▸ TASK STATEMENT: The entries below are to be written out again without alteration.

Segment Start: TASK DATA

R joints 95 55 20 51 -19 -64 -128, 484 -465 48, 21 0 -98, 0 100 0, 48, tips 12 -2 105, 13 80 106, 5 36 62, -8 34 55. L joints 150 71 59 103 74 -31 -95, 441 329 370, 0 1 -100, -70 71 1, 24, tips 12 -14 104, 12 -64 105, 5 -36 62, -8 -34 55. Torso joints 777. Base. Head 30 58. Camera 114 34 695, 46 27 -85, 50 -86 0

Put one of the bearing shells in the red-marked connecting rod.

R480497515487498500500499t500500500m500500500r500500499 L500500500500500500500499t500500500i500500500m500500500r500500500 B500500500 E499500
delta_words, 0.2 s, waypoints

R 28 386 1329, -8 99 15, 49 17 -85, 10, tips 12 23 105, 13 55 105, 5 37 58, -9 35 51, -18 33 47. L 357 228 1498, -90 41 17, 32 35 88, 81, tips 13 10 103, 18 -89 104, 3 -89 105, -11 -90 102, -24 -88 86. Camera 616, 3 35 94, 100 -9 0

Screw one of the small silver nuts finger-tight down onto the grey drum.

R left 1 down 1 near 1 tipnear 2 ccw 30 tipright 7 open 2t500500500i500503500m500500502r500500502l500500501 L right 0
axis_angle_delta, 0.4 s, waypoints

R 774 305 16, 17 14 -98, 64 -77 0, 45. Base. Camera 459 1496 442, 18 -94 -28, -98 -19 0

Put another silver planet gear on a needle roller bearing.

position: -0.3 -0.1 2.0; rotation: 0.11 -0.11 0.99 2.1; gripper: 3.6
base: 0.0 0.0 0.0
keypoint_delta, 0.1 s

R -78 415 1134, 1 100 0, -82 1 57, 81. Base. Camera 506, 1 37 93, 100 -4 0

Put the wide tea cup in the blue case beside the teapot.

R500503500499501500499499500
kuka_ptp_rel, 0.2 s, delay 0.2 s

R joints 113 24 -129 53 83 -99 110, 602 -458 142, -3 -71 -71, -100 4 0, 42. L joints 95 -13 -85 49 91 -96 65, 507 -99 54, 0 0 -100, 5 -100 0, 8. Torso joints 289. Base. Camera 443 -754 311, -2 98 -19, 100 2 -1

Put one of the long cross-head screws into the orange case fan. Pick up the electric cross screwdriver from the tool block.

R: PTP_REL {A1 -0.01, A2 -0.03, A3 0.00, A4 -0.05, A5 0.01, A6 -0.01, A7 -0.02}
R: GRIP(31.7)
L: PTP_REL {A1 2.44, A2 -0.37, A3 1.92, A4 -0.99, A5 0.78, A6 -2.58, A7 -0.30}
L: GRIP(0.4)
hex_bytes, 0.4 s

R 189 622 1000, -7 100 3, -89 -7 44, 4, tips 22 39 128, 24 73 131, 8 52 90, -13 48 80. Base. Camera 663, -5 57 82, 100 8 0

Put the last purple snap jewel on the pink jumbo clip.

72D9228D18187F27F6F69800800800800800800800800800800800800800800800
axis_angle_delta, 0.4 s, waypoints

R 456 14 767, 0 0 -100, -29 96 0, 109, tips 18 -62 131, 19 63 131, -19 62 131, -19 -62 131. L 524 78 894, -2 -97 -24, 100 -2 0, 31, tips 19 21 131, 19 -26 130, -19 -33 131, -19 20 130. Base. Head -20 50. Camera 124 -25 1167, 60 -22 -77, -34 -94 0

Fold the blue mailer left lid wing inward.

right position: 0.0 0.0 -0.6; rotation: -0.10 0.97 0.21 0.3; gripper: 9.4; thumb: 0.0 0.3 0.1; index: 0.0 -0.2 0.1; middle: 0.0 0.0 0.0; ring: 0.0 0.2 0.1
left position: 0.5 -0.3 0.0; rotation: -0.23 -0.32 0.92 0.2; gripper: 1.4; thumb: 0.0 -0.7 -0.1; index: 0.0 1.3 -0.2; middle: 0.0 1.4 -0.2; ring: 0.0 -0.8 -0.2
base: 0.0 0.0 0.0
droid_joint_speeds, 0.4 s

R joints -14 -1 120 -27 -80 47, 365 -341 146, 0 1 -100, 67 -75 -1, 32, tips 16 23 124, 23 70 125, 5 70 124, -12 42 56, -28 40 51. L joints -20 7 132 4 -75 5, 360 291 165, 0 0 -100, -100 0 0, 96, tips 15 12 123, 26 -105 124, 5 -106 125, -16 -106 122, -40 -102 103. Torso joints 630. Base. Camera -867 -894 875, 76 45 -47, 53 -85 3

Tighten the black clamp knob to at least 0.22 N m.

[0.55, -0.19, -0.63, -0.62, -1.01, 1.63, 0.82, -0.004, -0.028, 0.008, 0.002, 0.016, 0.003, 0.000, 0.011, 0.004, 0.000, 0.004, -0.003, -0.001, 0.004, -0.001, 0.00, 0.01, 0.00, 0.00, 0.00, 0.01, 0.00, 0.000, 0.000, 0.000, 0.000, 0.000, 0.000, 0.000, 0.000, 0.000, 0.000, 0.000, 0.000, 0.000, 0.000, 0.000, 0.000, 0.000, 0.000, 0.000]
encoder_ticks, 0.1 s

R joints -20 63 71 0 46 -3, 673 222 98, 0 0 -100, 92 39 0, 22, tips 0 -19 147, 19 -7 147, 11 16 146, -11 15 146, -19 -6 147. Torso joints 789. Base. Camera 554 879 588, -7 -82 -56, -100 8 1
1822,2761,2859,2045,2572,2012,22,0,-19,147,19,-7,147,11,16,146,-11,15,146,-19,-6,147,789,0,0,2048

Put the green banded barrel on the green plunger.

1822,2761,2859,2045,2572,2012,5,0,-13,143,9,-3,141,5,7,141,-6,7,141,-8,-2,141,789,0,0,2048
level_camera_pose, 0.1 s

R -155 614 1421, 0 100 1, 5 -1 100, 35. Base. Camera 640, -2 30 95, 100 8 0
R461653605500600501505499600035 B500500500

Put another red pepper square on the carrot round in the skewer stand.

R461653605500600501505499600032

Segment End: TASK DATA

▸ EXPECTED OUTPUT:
R joints 95 55 20 51 -19 -64 -128, 484 -465 48, 21 0 -98, 0 100 0, 48, tips 12 -2 105, 13 80 106, 5 36 62, -8 34 55. L joints 150 71 59 103 74 -31 -95, 441 329 370, 0 1 -100, -70 71 1, 24, tips 12 -14 104, 12 -64 105, 5 -36 62, -8 -34 55. Torso joints 777. Base. Head 30 58. Camera 114 34 695, 46 27 -85, 50 -86 0

Put one of the bearing shells in the red-marked connecting rod.

R480497515487498500500499t500500500m500500500r500500499 L500500500500500500500499t500500500i500500500m500500500r500500500 B500500500 E499500
delta_words, 0.2 s, waypoints

R 28 386 1329, -8 99 15, 49 17 -85, 10, tips 12 23 105, 13 55 105, 5 37 58, -9 35 51, -18 33 47. L 357 228 1498, -90 41 17, 32 35 88, 81, tips 13 10 103, 18 -89 104, 3 -89 105, -11 -90 102, -24 -88 86. Camera 616, 3 35 94, 100 -9 0

Screw one of the small silver nuts finger-tight down onto the grey drum.

R left 1 down 1 near 1 tipnear 2 ccw 30 tipright 7 open 2t500500500i500503500m500500502r500500502l500500501 L right 0
axis_angle_delta, 0.4 s, waypoints

R 774 305 16, 17 14 -98, 64 -77 0, 45. Base. Camera 459 1496 442, 18 -94 -28, -98 -19 0

Put another silver planet gear on a needle roller bearing.

position: -0.3 -0.1 2.0; rotation: 0.11 -0.11 0.99 2.1; gripper: 3.6
base: 0.0 0.0 0.0
keypoint_delta, 0.1 s

R -78 415 1134, 1 100 0, -82 1 57, 81. Base. Camera 506, 1 37 93, 100 -4 0

Put the wide tea cup in the blue case beside the teapot.

R500503500499501500499499500
kuka_ptp_rel, 0.2 s, delay 0.2 s

R joints 113 24 -129 53 83 -99 110, 602 -458 142, -3 -71 -71, -100 4 0, 42. L joints 95 -13 -85 49 91 -96 65, 507 -99 54, 0 0 -100, 5 -100 0, 8. Torso joints 289. Base. Camera 443 -754 311, -2 98 -19, 100 2 -1

Put one of the long cross-head screws into the orange case fan. Pick up the electric cross screwdriver from the tool block.

R: PTP_REL {A1 -0.01, A2 -0.03, A3 0.00, A4 -0.05, A5 0.01, A6 -0.01, A7 -0.02}
R: GRIP(31.7)
L: PTP_REL {A1 2.44, A2 -0.37, A3 1.92, A4 -0.99, A5 0.78, A6 -2.58, A7 -0.30}
L: GRIP(0.4)
hex_bytes, 0.4 s

R 189 622 1000, -7 100 3, -89 -7 44, 4, tips 22 39 128, 24 73 131, 8 52 90, -13 48 80. Base. Camera 663, -5 57 82, 100 8 0

Put the last purple snap jewel on the pink jumbo clip.

72D9228D18187F27F6F69800800800800800800800800800800800800800800800
axis_angle_delta, 0.4 s, waypoints

R 456 14 767, 0 0 -100, -29 96 0, 109, tips 18 -62 131, 19 63 131, -19 62 131, -19 -62 131. L 524 78 894, -2 -97 -24, 100 -2 0, 31, tips 19 21 131, 19 -26 130, -19 -33 131, -19 20 130. Base. Head -20 50. Camera 124 -25 1167, 60 -22 -77, -34 -94 0

Fold the blue mailer left lid wing inward.

right position: 0.0 0.0 -0.6; rotation: -0.10 0.97 0.21 0.3; gripper: 9.4; thumb: 0.0 0.3 0.1; index: 0.0 -0.2 0.1; middle: 0.0 0.0 0.0; ring: 0.0 0.2 0.1
left position: 0.5 -0.3 0.0; rotation: -0.23 -0.32 0.92 0.2; gripper: 1.4; thumb: 0.0 -0.7 -0.1; index: 0.0 1.3 -0.2; middle: 0.0 1.4 -0.2; ring: 0.0 -0.8 -0.2
base: 0.0 0.0 0.0
droid_joint_speeds, 0.4 s

R joints -14 -1 120 -27 -80 47, 365 -341 146, 0 1 -100, 67 -75 -1, 32, tips 16 23 124, 23 70 125, 5 70 124, -12 42 56, -28 40 51. L joints -20 7 132 4 -75 5, 360 291 165, 0 0 -100, -100 0 0, 96, tips 15 12 123, 26 -105 124, 5 -106 125, -16 -106 122, -40 -102 103. Torso joints 630. Base. Camera -867 -894 875, 76 45 -47, 53 -85 3

Tighten the black clamp knob to at least 0.22 N m.

[0.55, -0.19, -0.63, -0.62, -1.01, 1.63, 0.82, -0.004, -0.028, 0.008, 0.002, 0.016, 0.003, 0.000, 0.011, 0.004, 0.000, 0.004, -0.003, -0.001, 0.004, -0.001, 0.00, 0.01, 0.00, 0.00, 0.00, 0.01, 0.00, 0.000, 0.000, 0.000, 0.000, 0.000, 0.000, 0.000, 0.000, 0.000, 0.000, 0.000, 0.000, 0.000, 0.000, 0.000, 0.000, 0.000, 0.000, 0.000]
encoder_ticks, 0.1 s

R joints -20 63 71 0 46 -3, 673 222 98, 0 0 -100, 92 39 0, 22, tips 0 -19 147, 19 -7 147, 11 16 146, -11 15 146, -19 -6 147. Torso joints 789. Base. Camera 554 879 588, -7 -82 -56, -100 8 1
1822,2761,2859,2045,2572,2012,22,0,-19,147,19,-7,147,11,16,146,-11,15,146,-19,-6,147,789,0,0,2048

Put the green banded barrel on the green plunger.

1822,2761,2859,2045,2572,2012,5,0,-13,143,9,-3,141,5,7,141,-6,7,141,-8,-2,141,789,0,0,2048
level_camera_pose, 0.1 s

R -155 614 1421, 0 100 1, 5 -1 100, 35. Base. Camera 640, -2 30 95, 100 8 0
R461653605500600501505499600035 B500500500

Put another red pepper square on the carrot round in the skewer stand.

R461653605500600501505499600032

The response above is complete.